Edit: maybe i did something wrong..
I forgot to clear the server log, trying to figure out the time stamp now
will re-run test

dbeall’s picture

dbeall commented

report: delete server log file, clear all caches, run preemptive cron, logout, confirm no errors to report. unless server error log is delayed. funny thing, the other error is gone now too.

dbeall’s picture

dbeall commented

I have noticed that filezilla wants to cache results and even a refresh files command doesn't do it. Shut down program and restart gives fresh read of files. Still no error log file has appeared. So RC2 with what ever patches were in that one was causing the taxonomy Nodewords error as well... I think..

mikeytown2’s picture

mikeytown2 commented
Status: Needs review » Reviewed & tested by the community
dbeall’s picture

dbeall commented

browse site, checked for error file many times, no errors... 2 birds, 1 patch.

dbeall’s picture

dbeall commented

I am jamming on it trying to force errors, got the nodewords error back, stepped up cron to 30 minutes, will watch it.

mikeytown2’s picture

mikeytown2 commented

whats the nodewords error say?

dbeall’s picture

dbeall commented

PHP Fatal error: Call to undefined function taxonomy_get_term() in /home/buckeyel/public_html/daveb/sites/all/modules/nodewords/nodewords.module on line 401

I don't keep old logs.. don't know when it started for sure..

mikeytown2’s picture

mikeytown2 commented

That doesn't make any sense because that's a core function taxonomy_get_term() that is part of taxonomy.module. I would ask your host about this one, since they sound like they are specific to Drupal.

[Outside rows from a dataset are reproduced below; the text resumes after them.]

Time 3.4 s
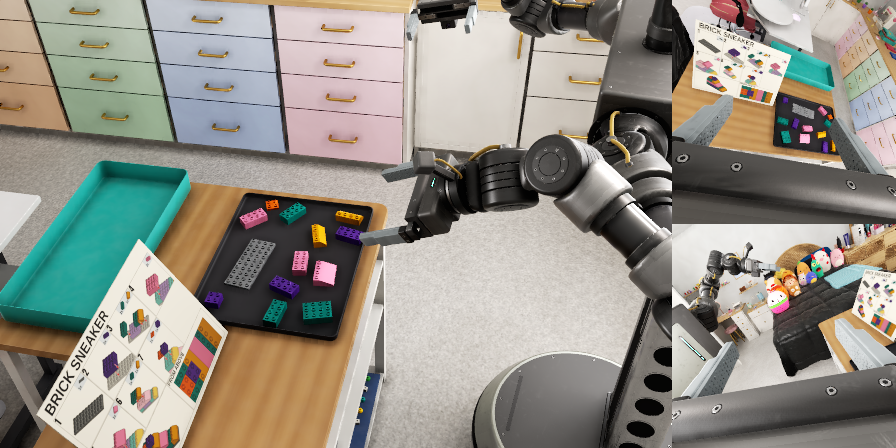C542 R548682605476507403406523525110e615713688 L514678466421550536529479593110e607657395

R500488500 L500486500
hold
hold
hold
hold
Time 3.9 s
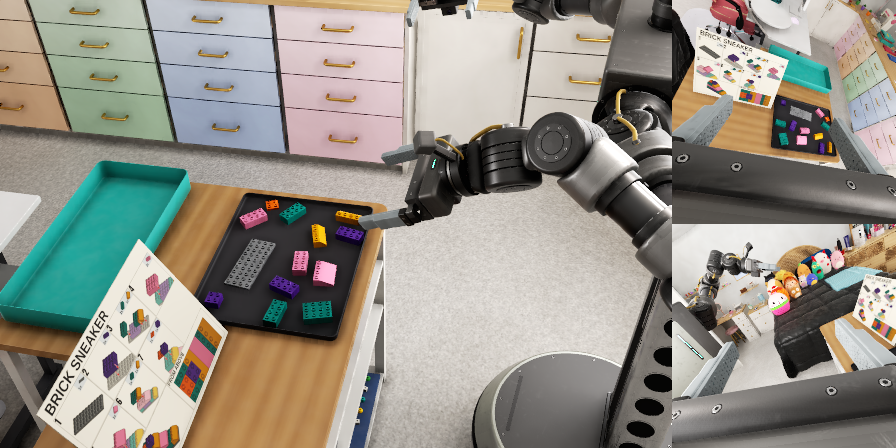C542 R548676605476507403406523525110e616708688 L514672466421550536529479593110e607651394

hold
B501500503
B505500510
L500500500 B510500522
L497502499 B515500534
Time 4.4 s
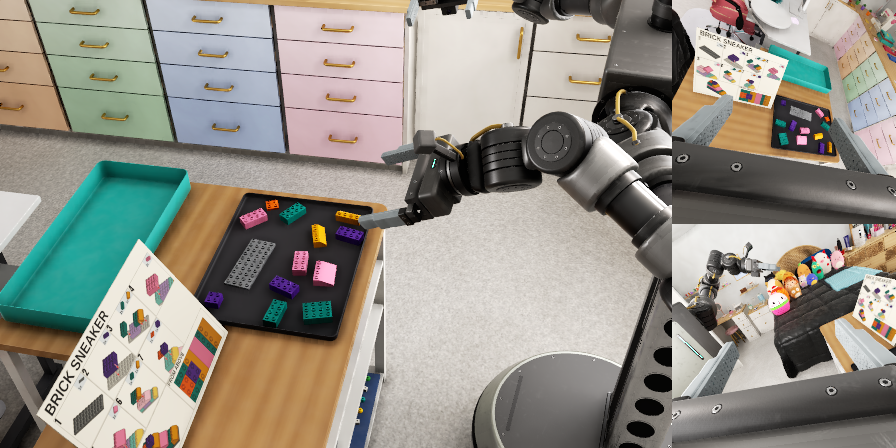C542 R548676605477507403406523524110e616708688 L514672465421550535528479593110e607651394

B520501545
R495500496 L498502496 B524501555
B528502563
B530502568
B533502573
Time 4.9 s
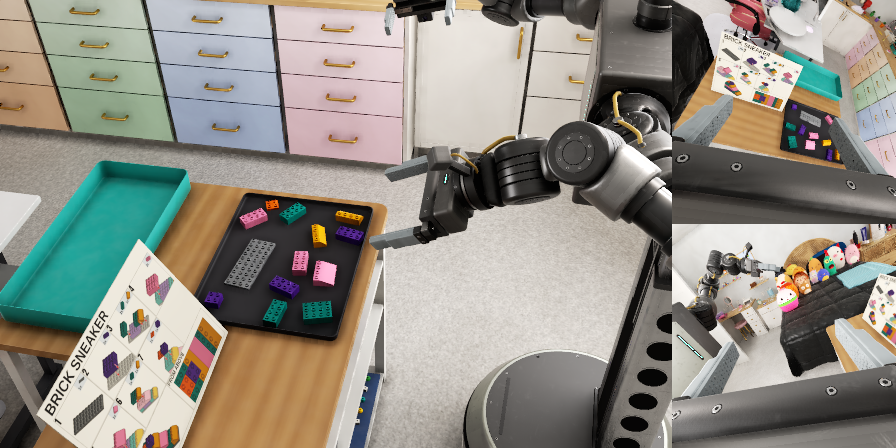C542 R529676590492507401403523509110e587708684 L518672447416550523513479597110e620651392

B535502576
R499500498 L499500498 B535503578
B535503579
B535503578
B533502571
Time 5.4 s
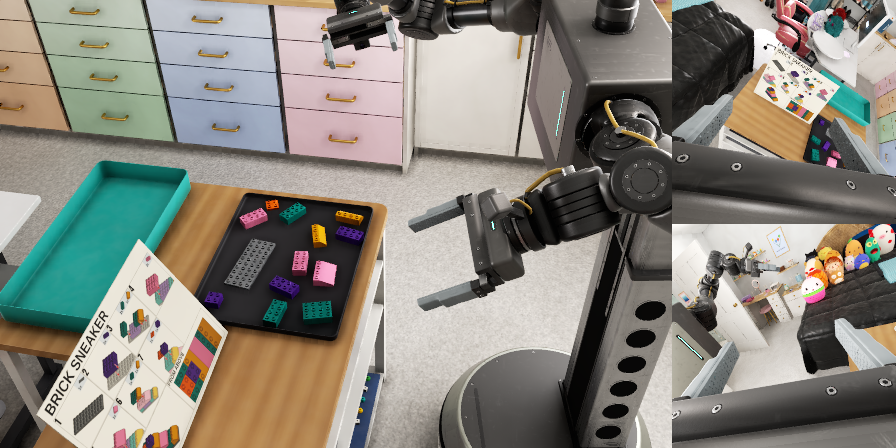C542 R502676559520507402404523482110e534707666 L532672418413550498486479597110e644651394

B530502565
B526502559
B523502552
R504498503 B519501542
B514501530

Function inside nodewords.module
http://api.lullabot.com/nodewords_get

dbeall’s picture

dbeall commented

ok, cron just ran, cleared cached files, regenerated as expected. Have the repeated error from nodewords, so it is happening at cron, but Boost seems to be FINE and DANDY.. yippe!

mikeytown2’s picture

mikeytown2 commented

@dbeall
I would make a new post on the nodewords issue queue and let the dev know about this.

dbeall’s picture

dbeall commented

ok, will investigate first to see if i did something.. test site and all.. In the mean time, will watch for anything Boost.. Checked DbLog, all good, server log, all good(except nodeword).

mikeytown2’s picture

mikeytown2 commented

Sweet! Here's the roadmap. Looks like next release will be 1.0 after about a week of no issues.

dbeall’s picture

dbeall commented

Off Topic, I did load RC5 in in 5 sites, all good except for 1 shared host sub folder, serving cached files, but not regenerate.. different issue, trying htaccess stuff.

mikeytown2’s picture

mikeytown2 commented
Status: Reviewed & tested by the community » Fixed

Status: Fixed » Closed (fixed)

Automatically closed -- issue fixed for 2 weeks with no activity.